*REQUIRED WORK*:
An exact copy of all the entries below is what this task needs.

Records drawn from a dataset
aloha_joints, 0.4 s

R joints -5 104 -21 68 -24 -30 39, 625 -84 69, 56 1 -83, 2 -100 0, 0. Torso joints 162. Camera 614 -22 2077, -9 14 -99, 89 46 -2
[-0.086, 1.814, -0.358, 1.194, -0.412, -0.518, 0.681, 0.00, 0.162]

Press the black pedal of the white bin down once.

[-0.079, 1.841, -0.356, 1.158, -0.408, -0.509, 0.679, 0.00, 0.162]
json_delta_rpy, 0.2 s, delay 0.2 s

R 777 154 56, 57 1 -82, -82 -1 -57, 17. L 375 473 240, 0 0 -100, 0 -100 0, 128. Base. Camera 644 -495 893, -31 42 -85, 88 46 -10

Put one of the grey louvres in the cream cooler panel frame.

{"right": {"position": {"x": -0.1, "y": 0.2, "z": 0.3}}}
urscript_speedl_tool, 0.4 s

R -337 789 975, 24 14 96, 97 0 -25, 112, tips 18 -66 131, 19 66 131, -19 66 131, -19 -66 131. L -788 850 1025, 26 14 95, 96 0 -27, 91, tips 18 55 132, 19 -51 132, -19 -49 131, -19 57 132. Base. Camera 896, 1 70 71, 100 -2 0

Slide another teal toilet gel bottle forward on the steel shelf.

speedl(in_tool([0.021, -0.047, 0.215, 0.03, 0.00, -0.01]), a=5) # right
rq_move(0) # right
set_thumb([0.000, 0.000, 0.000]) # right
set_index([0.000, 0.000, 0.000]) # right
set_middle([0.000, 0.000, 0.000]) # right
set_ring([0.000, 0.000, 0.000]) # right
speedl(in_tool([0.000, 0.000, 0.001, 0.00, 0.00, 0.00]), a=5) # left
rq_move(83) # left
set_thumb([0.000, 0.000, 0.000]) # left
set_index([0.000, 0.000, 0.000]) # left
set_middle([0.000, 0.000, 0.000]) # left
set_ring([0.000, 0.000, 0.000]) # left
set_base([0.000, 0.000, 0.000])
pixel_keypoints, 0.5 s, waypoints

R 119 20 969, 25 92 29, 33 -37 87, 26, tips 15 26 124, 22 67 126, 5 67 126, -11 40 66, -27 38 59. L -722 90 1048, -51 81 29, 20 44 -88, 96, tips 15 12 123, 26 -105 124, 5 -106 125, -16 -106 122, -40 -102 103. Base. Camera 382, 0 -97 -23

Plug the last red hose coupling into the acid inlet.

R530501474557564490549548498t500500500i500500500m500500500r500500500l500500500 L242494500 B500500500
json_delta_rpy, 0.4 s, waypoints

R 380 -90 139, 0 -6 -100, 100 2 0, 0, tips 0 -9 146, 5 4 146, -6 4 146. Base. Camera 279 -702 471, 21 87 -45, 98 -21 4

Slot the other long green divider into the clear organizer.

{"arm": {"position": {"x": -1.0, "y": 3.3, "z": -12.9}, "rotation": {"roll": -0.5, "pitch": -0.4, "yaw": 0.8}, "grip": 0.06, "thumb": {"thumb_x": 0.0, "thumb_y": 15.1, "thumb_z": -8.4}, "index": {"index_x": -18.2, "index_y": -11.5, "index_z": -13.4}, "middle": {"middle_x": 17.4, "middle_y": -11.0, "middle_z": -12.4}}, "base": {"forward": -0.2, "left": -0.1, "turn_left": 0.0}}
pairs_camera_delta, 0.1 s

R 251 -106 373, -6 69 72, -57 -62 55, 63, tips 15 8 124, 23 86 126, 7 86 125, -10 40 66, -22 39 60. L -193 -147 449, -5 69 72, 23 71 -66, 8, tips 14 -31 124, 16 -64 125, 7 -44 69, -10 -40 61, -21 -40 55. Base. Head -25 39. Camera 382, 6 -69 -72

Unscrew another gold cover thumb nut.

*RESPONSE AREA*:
aloha_joints, 0.4 s

R joints -5 104 -21 68 -24 -30 39, 625 -84 69, 56 1 -83, 2 -100 0, 0. Torso joints 162. Camera 614 -22 2077, -9 14 -99, 89 46 -2
[-0.086, 1.814, -0.358, 1.194, -0.412, -0.518, 0.681, 0.00, 0.162]

Press the black pedal of the white bin down once.

[-0.079, 1.841, -0.356, 1.158, -0.408, -0.509, 0.679, 0.00, 0.162]
json_delta_rpy, 0.2 s, delay 0.2 s

R 777 154 56, 57 1 -82, -82 -1 -57, 17. L 375 473 240, 0 0 -100, 0 -100 0, 128. Base. Camera 644 -495 893, -31 42 -85, 88 46 -10

Put one of the grey louvres in the cream cooler panel frame.

{"right": {"position": {"x": -0.1, "y": 0.2, "z": 0.3}}}
urscript_speedl_tool, 0.4 s

R -337 789 975, 24 14 96, 97 0 -25, 112, tips 18 -66 131, 19 66 131, -19 66 131, -19 -66 131. L -788 850 1025, 26 14 95, 96 0 -27, 91, tips 18 55 132, 19 -51 132, -19 -49 131, -19 57 132. Base. Camera 896, 1 70 71, 100 -2 0

Slide another teal toilet gel bottle forward on the steel shelf.

speedl(in_tool([0.021, -0.047, 0.215, 0.03, 0.00, -0.01]), a=5) # right
rq_move(0) # right
set_thumb([0.000, 0.000, 0.000]) # right
set_index([0.000, 0.000, 0.000]) # right
set_middle([0.000, 0.000, 0.000]) # right
set_ring([0.000, 0.000, 0.000]) # right
speedl(in_tool([0.000, 0.000, 0.001, 0.00, 0.00, 0.00]), a=5) # left
rq_move(83) # left
set_thumb([0.000, 0.000, 0.000]) # left
set_index([0.000, 0.000, 0.000]) # left
set_middle([0.000, 0.000, 0.000]) # left
set_ring([0.000, 0.000, 0.000]) # left
set_base([0.000, 0.000, 0.000])
pixel_keypoints, 0.5 s, waypoints

R 119 20 969, 25 92 29, 33 -37 87, 26, tips 15 26 124, 22 67 126, 5 67 126, -11 40 66, -27 38 59. L -722 90 1048, -51 81 29, 20 44 -88, 96, tips 15 12 123, 26 -105 124, 5 -106 125, -16 -106 122, -40 -102 103. Base. Camera 382, 0 -97 -23

Plug the last red hose coupling into the acid inlet.

R530501474557564490549548498t500500500i500500500m500500500r500500500l500500500 L242494500 B500500500
json_delta_rpy, 0.4 s, waypoints

R 380 -90 139, 0 -6 -100, 100 2 0, 0, tips 0 -9 146, 5 4 146, -6 4 146. Base. Camera 279 -702 471, 21 87 -45, 98 -21 4

Slot the other long green divider into the clear organizer.

{"arm": {"position": {"x": -1.0, "y": 3.3, "z": -12.9}, "rotation": {"roll": -0.5, "pitch": -0.4, "yaw": 0.8}, "grip": 0.06, "thumb": {"thumb_x": 0.0, "thumb_y": 15.1, "thumb_z": -8.4}, "index": {"index_x": -18.2, "index_y": -11.5, "index_z": -13.4}, "middle": {"middle_x": 17.4, "middle_y": -11.0, "middle_z": -12.4}}, "base": {"forward": -0.2, "left": -0.1, "turn_left": 0.0}}
pairs_camera_delta, 0.1 s

R 251 -106 373, -6 69 72, -57 -62 55, 63, tips 15 8 124, 23 86 126, 7 86 125, -10 40 66, -22 39 60. L -193 -147 449, -5 69 72, 23 71 -66, 8, tips 14 -31 124, 16 -64 125, 7 -44 69, -10 -40 61, -21 -40 55. Base. Head -25 39. Camera 382, 6 -69 -72

Unscrew another gold cover thumb nut.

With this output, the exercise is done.